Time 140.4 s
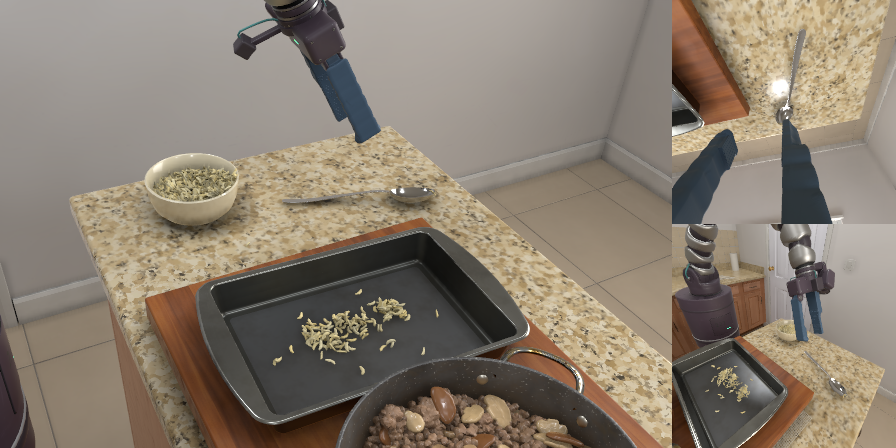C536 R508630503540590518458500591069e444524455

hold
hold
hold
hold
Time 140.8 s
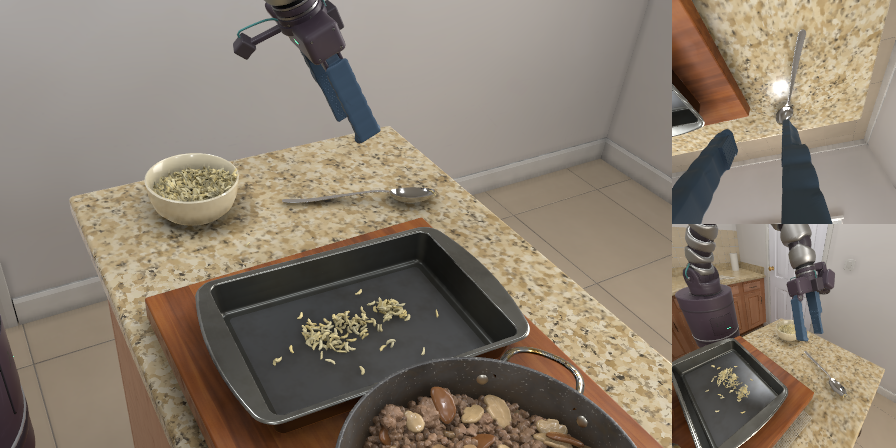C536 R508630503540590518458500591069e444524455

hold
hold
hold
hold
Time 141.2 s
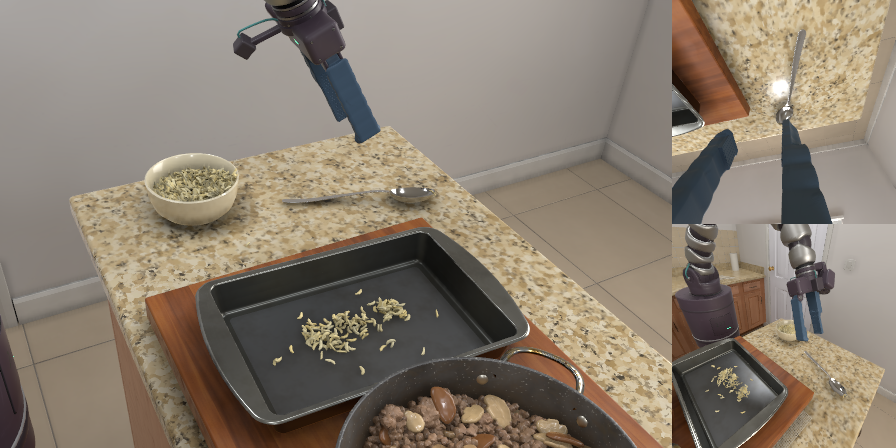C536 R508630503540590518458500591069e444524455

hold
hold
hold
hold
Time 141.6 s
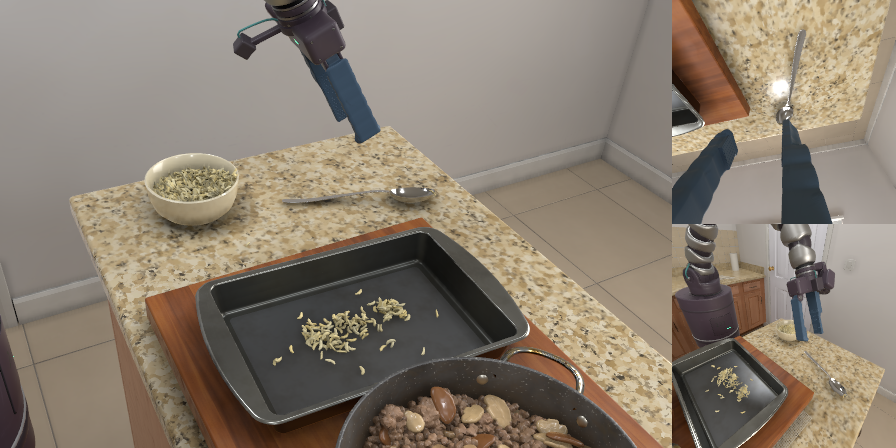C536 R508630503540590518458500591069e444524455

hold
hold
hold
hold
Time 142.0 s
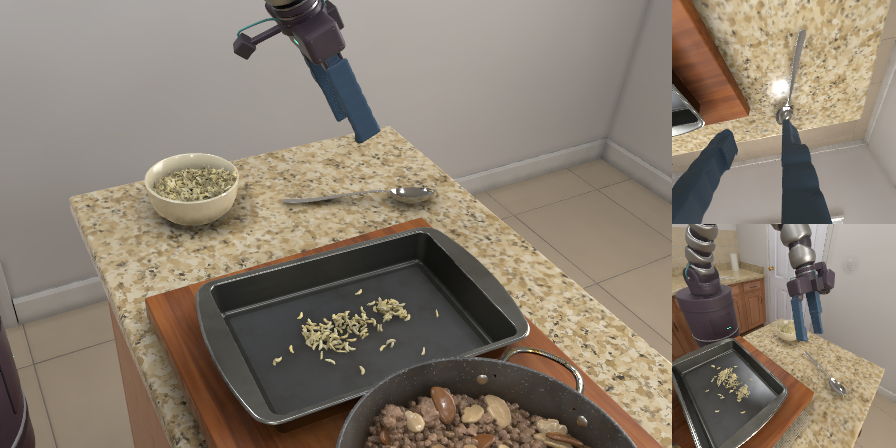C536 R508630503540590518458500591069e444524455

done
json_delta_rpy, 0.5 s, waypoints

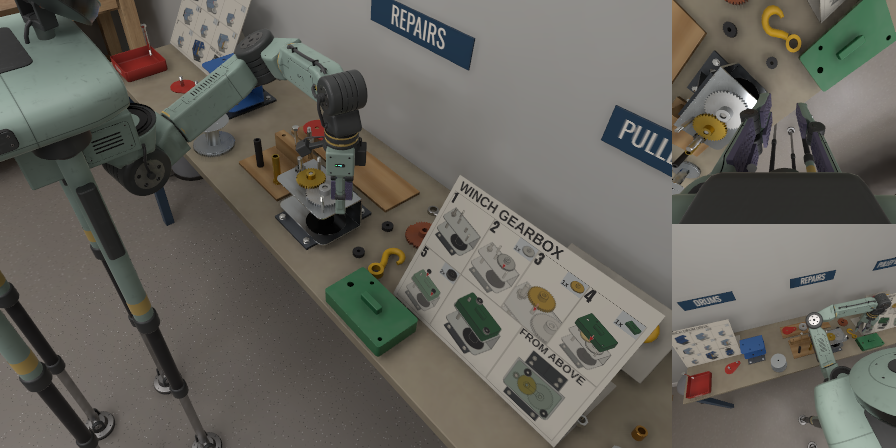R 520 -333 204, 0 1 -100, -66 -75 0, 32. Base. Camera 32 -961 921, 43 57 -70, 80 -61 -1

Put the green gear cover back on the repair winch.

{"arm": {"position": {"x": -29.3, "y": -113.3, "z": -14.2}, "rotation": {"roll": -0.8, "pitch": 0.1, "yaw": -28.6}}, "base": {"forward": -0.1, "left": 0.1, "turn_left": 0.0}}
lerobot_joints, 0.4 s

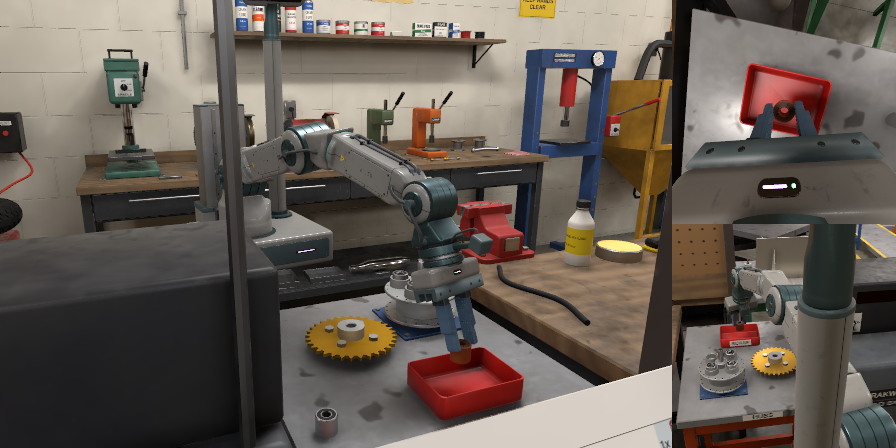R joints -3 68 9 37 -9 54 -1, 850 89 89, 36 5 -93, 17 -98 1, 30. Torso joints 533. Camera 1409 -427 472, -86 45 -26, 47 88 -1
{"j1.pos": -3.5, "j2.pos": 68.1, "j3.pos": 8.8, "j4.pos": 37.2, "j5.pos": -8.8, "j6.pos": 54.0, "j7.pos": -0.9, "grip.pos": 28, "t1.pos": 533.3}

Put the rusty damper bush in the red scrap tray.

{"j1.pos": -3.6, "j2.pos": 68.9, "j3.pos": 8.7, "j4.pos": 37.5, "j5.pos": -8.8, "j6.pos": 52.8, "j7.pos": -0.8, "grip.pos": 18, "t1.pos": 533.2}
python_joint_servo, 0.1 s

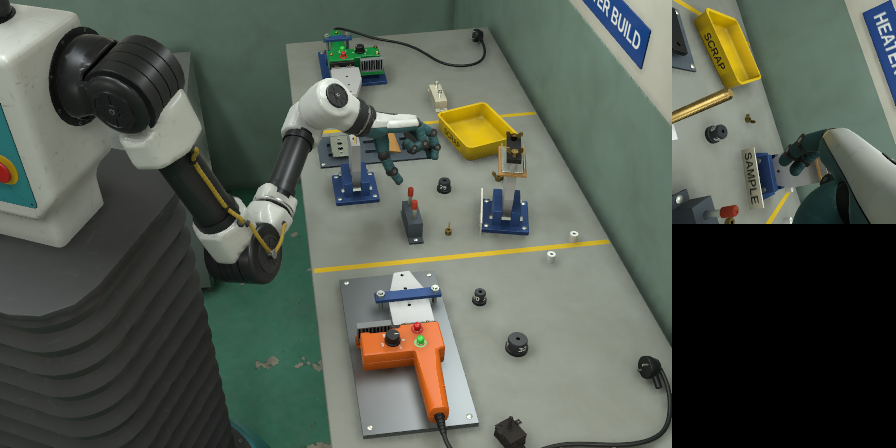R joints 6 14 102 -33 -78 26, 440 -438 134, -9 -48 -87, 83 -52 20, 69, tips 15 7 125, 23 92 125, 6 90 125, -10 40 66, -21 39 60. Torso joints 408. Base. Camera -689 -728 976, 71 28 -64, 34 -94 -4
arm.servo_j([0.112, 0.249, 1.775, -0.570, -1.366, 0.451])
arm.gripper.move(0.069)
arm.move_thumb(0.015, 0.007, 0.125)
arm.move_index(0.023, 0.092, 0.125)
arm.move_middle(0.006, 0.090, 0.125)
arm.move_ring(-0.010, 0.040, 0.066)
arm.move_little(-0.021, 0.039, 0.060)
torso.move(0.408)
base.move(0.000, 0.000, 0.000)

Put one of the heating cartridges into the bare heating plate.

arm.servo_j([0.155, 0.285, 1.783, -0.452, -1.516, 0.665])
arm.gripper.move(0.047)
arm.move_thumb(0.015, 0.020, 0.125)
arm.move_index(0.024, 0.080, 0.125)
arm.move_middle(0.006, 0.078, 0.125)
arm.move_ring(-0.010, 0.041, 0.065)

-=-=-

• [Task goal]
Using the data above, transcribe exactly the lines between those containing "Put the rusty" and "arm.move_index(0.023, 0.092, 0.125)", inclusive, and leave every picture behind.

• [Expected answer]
Put the rusty damper bush in the red scrap tray.

{"j1.pos": -3.6, "j2.pos": 68.9, "j3.pos": 8.7, "j4.pos": 37.5, "j5.pos": -8.8, "j6.pos": 52.8, "j7.pos": -0.8, "grip.pos": 18, "t1.pos": 533.2}
python_joint_servo, 0.1 s

R joints 6 14 102 -33 -78 26, 440 -438 134, -9 -48 -87, 83 -52 20, 69, tips 15 7 125, 23 92 125, 6 90 125, -10 40 66, -21 39 60. Torso joints 408. Base. Camera -689 -728 976, 71 28 -64, 34 -94 -4
arm.servo_j([0.112, 0.249, 1.775, -0.570, -1.366, 0.451])
arm.gripper.move(0.069)
arm.move_thumb(0.015, 0.007, 0.125)
arm.move_index(0.023, 0.092, 0.125)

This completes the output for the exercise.